Paragraphs 3 and 4 of the decision are, in my view, dispositive of this case:
[3] In our view, that question should be
answered in the following way: where the Board makes a general finding that the
claimant lacks credibility, that determination is sufficient to dispose of the
claim unless there is independent and credible documentary evidence in the
record capable of supporting a positive disposition of the claim. The claimant
bears the onus of demonstrating there was such evidence.
[4] This leads to the question of
whether there was in the record before the Board any evidence capable of
supporting a determination in the respondent’s favour. In our view, there was
clearly no such evidence in the record. We are satisfied that had the Judge
examined the record, as he was bound to, he would no doubt have so concluded.
In those circumstances, returning the matter to the Board would serve no useful
purpose.
[20]
I believe that such is the case in the matter at
hand. The story, as told by the applicant, lacked credibility. Furthermore, it
is not disputed that honour killings, or attacks, happen in Turkey. But such is not the issue. As for other evidence and in particular the evidence led
by the applicant’s wife, it was dealt with adequately by the RPD. It is clear
from the reasons of the RPD that the version given by the applicant’s wife was
considered and the RPD concluded that it was not credible either.
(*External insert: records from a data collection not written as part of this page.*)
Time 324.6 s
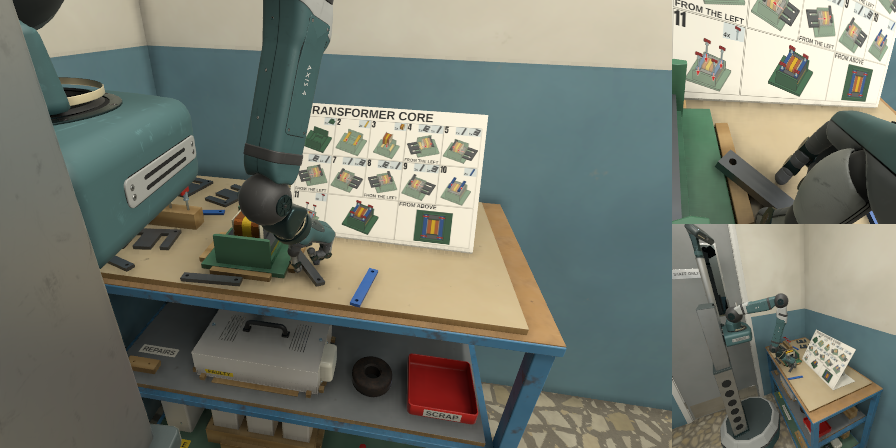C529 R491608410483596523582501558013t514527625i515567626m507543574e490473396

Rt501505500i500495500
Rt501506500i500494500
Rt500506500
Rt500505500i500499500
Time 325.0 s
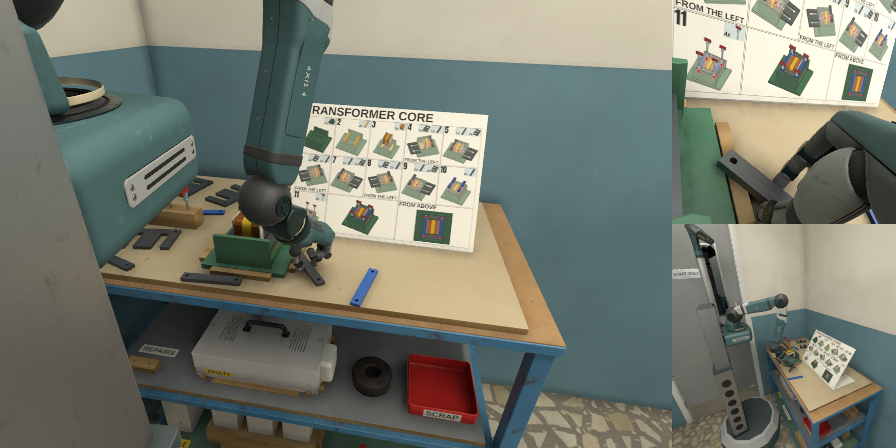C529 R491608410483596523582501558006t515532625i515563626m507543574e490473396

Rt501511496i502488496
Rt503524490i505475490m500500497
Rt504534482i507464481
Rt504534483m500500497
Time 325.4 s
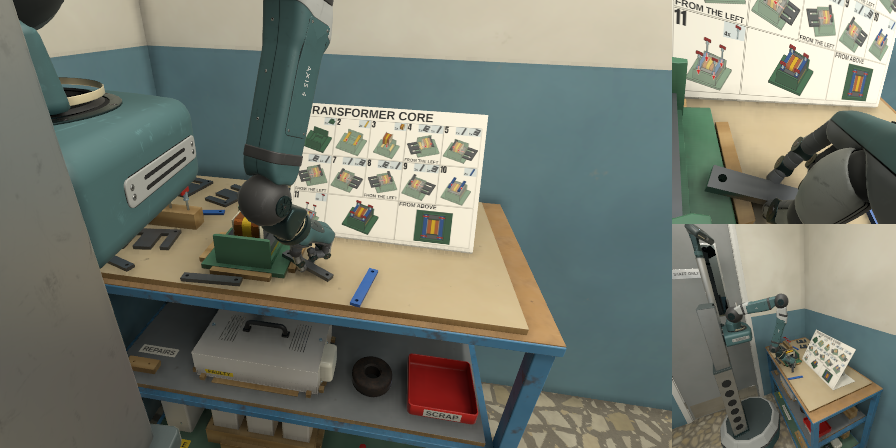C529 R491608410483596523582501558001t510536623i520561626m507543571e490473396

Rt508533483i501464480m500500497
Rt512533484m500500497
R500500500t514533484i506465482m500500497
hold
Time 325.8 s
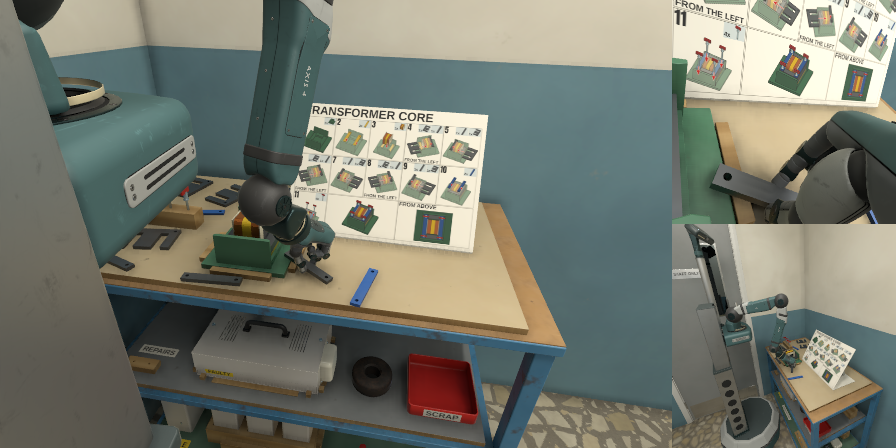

The RPD seems
to have taken issue with her lack of fear for a period of fifteen years prior
to her leaving for the United States; in spite of the alleged fear, not only
did she stay in Turkey in spite of her parents living in the United States, but
she and their two children came back to Turkey twice after gaining permanent
residence in the United States. That is not the behaviour of someone who fears
for her life concluded the RPD. That is reasonable.
[21]
It is for the RPD to determine the plausibility
of testimonies (Aguebor v (Canada) Minister of Employment and Immigration
(1993), 160 NR 315 (FCA)). While it is certainly true that a claimant’s
allegations are presumed to be true (Maldonado v Canada (Minister of
Employment and Immigration), [1980] 2 FC 302 (CA)), that presumption will
of course be rebutted by inconsistencies and contradictions in testimonies, and
the overall implausibility of the story. That would be so “if the facts as presented are outside the realm of what could
reasonably be expected” (Valtchev v Canada (Minister of Citizenship
and Immigration), 2001 FCT 776).
[22]
The applicant tried to make hay out of the
documentary evidence that confirms the existence of honour killings in Turkey and the prevalence of corruption in law enforcement.
[23]
The lack of credibility of the applicant and his
wife was fatal to the claim. General documentary evidence, in the face of a
version of events that is not believed, will not be sufficient to turn the
tide.
[24]
The issue in this case is not whether or not the
applicant is married, or whether honour killings are known to happen in his
country of nationality. It is rather whether or not he has been subjected to
the risks he claims. The RPD did not make any reviewable error in its
assessment of the credibility of witnesses and the plausibility of the version
of events given.
[25]
As a result, the application for judicial review
is dismissed. There is no serious question of general importance.